There is a difference between striving to be the best that we can be and striving for perfection. When we are striving to be our best self we are typically challenging ourselves to continue to grow and learn. When we are striving for perfection we are typically judging and shaming ourselves for being unable to meet unrealistic expectations and/or working towards goals that we are not passionate about. Perfectionism can originate from several different life experiences and/or mental health issues, however it usually affects our lives in very similar ways.
Signs of Perfectionism
All or Nothing Mentality
Having an All or Nothing Mentality is a sign of perfectionism because our brain is stating that if we cannot do it the way that we want or the way that we had originally planned, than we should not do it at all rather than choosing to be flexible or trying to think if there were another way that the task could be done.
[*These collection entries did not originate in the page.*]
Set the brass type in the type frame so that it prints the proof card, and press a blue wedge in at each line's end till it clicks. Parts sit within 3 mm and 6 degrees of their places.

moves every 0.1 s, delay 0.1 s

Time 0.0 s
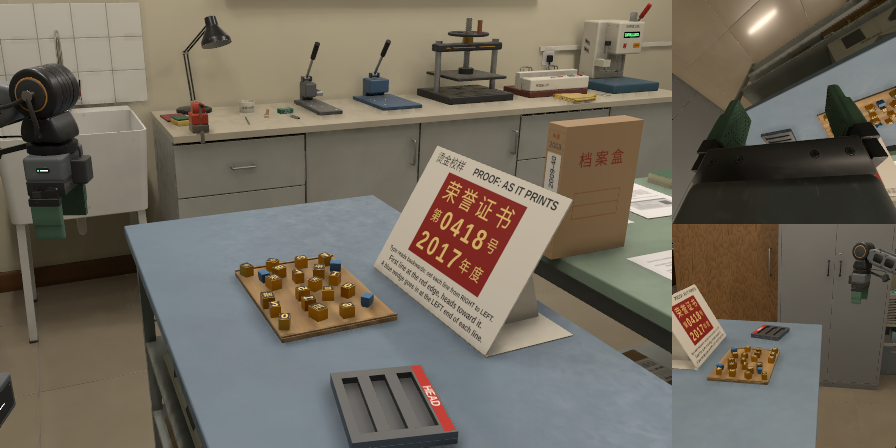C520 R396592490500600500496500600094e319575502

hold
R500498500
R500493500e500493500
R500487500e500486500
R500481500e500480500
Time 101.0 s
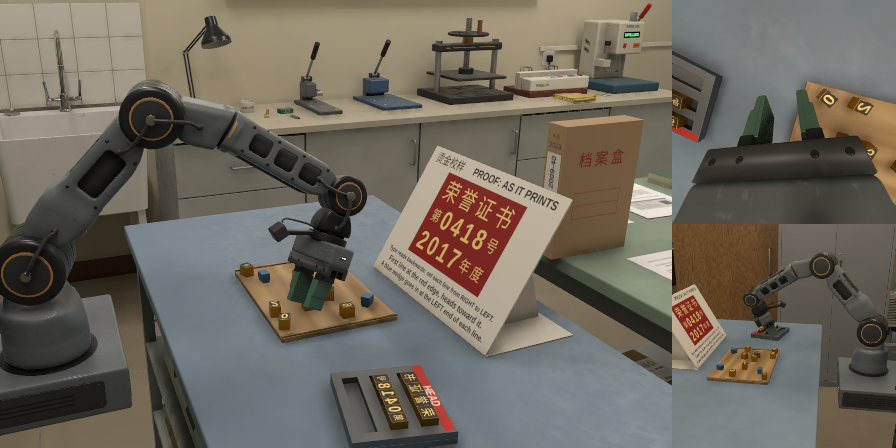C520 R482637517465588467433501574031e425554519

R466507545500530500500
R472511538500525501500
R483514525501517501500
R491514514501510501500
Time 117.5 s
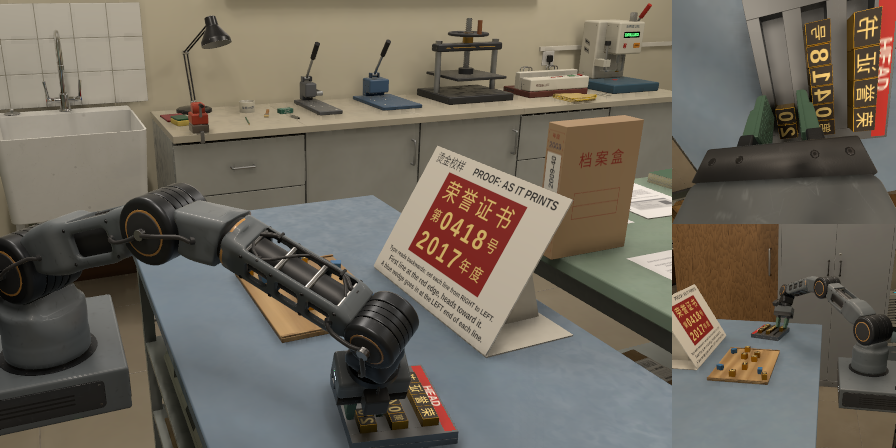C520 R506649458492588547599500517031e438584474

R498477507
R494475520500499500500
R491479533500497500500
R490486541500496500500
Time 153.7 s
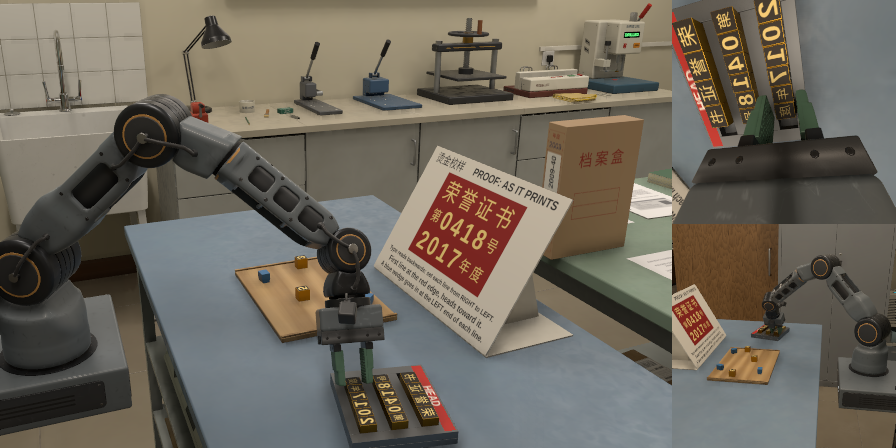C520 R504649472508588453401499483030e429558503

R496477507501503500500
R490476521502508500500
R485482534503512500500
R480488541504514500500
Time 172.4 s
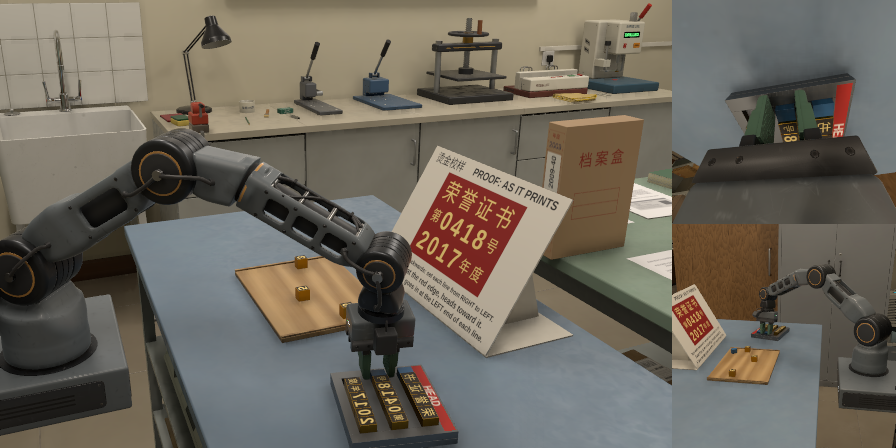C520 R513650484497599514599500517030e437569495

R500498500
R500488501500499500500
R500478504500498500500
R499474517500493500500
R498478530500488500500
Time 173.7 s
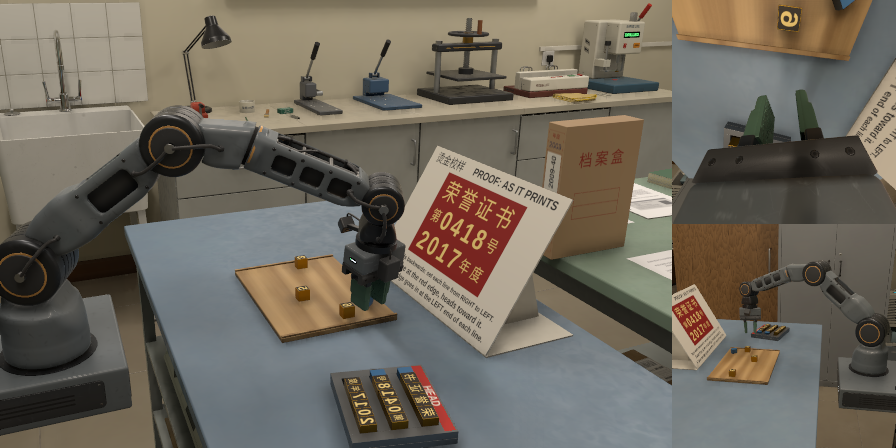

Two great examples of this are exercising and cleaning. We had plans to complete an hour workout this morning, however our alarm never went off and we ended up sleeping in too late to complete the entire workout. Our brain might say, skip the whole workout instead of saying well maybe we do have time for a ten minute exercise instead. The cleaning example is our brain saying if we do not have time to clean the entire house from top to bottom, than we are not cleaning any portion of the house rather than saying, I could do one small cleaning task each day to accomplish the same goal without feeling absolutely exhausted afterwards.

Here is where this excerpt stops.